Dipagi ini sambil berpikir, apa yang mau saya kerjakan, pekerjaan dari perusahaan sudah tidak punya akibat di-PHK?

Keponakan saya yang besar dan sudah menginjak bangku SMP mengajak saya memancing. Oh tidak, memancing saat menjelang siang hari bukan pilihan yang tetap.

"Menunggu siang hari menjelang sore tiba waktunya ngabuburit. Kebetulan saat ini sedang masuk masa bulan ramadhan. Memancing menunggu berbuka puasa adalah waktu yang tepat melakukan kegiatan aktivitas diluar rumah dimasa bulan ramadhan serta saat terjadi wabah covid-19 seperti saat ini".

Sembari duduk dan mengingat-ingat. Perasaan keponakan saya libur terus. Saya tanyakan padanya, sudah berapa lama kamu libur? Dia menjawab; sudah satu bulan, bahkan kemungkinan besar diperpanjang ditengah masa pandemic covid-19 yang belum juga berkesudahan.

Bagi generasi saya yang mau menginjak kepala tiga. Libur sekolah sebagai hari kebebasan anak-anak sekolah, tentu akan diabadikan sebagai dalam cerita saat saat dibangku sekolah dimasa depan.

Akankah bagi generasi saat ini dengan libur panjang sekali berbulan-bulan akibat covid-19, akan menjadi cerita menarik dimasa depan mereka suatu saat nanti?

Cerita libur sekolah masa Gus Dur hingga SBY

Bagi saya orang yang malas sekali untuk pergi ke sekolah, libur sekolah seperti keadaan hari tenang yang setiap hari ditunggu-tunggu waktunya.

Namun alasan klasik bagi siswa sekolah, tidak sekolah berarti tidak ada saku.
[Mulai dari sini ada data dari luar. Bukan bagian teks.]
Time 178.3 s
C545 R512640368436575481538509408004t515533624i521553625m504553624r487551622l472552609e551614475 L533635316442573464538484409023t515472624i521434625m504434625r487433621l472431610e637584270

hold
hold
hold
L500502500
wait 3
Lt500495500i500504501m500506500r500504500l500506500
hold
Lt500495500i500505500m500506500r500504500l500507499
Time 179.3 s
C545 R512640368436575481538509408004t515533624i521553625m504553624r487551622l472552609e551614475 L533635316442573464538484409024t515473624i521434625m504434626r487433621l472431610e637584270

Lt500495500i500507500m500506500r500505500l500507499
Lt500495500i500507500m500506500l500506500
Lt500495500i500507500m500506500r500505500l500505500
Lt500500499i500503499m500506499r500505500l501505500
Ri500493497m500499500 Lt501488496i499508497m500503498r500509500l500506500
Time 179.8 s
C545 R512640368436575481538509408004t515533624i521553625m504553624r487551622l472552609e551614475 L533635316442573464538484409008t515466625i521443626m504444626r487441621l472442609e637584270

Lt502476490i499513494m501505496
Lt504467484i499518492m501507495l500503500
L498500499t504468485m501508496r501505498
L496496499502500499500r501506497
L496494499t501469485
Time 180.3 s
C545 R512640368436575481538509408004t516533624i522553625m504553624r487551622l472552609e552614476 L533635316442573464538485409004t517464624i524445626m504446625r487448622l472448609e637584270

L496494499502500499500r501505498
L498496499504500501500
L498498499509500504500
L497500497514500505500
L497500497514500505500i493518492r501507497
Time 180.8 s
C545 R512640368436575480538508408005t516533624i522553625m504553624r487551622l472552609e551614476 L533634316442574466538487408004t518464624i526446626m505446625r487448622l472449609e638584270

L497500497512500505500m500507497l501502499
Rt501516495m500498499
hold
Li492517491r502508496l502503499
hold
Tetapi apalah, tetap saja kita minta ke orang tua untuk jajan dihari libur atau sekolah.

Sebab jajan bagi anak adalah keadaan yang harus ditunaikan. Memang menjadi seorang anak kalau tidak kerjannya main, ya membantu menghabiskan uang orang tua. Se'nikmat-nikmatnya menjadi manusia adalah saat menjadi anak-anak itu tidak dapat saya pungkiri.

Libur terlalu panjang juga membuat bosan. Sekolah terus apa lagi, pusing! Tetapi bagi saya masih mending libur sekolah, bisa main terus bersama teman-teman. Namun menjadi anak-anak saat ini berbeda sekali dengan ketika saya anak-anak dulu. Saya akan bercerita bagiamana anak di desa.

Anak-anak generasi 90-an dibanding saat ini. Tentu keadaannya jauh berbeda sekali, itu kenapa menjadi anak-anak saat ini kurang asyik menurut saya.

Meskipun media sosial seperti WA atau Facebook bahkan mainan game online internet tetap mainan yang digandrungi anak-anak saat ini.

Kurang asyiknya bagi saya menjadi anak-anak saat ini adalah peran dalam permainannya yang soliter. Cenderung sendiri dengan bahan mainan mereka berbentuk Smart Phone.

Tetapi lompatan peradaban tidak dapat kita sangkal. Mungkin itulah bentuk permainan terbaik mereka yang akan diceritakan pada generasi setelahnya. Seperti saya yang mau bercerita bahwa dahulu dikala ketika saya kecil, tidak ada permaianan soliter, semua serba beregu dan memungkinkan kerja sama team yang baik.

Saat ini jarang ditemukan permainan peta kumpet bahkan bagi anak-anak desa, yang dulu ketika saya kecil menjadi permainan wajib. Kelereng, karet, bahkan permaianan gamabar-gambar yang saya sebut sebagai anak desa "umbul", jarang dimainkan anak-anak sekarang.

Apalagi dengan permaianan menakut-nakuti teman beratribut setan saat petak kumpet, mungkin jarang ditemukan bahkan tidak akan pernah ditemukan.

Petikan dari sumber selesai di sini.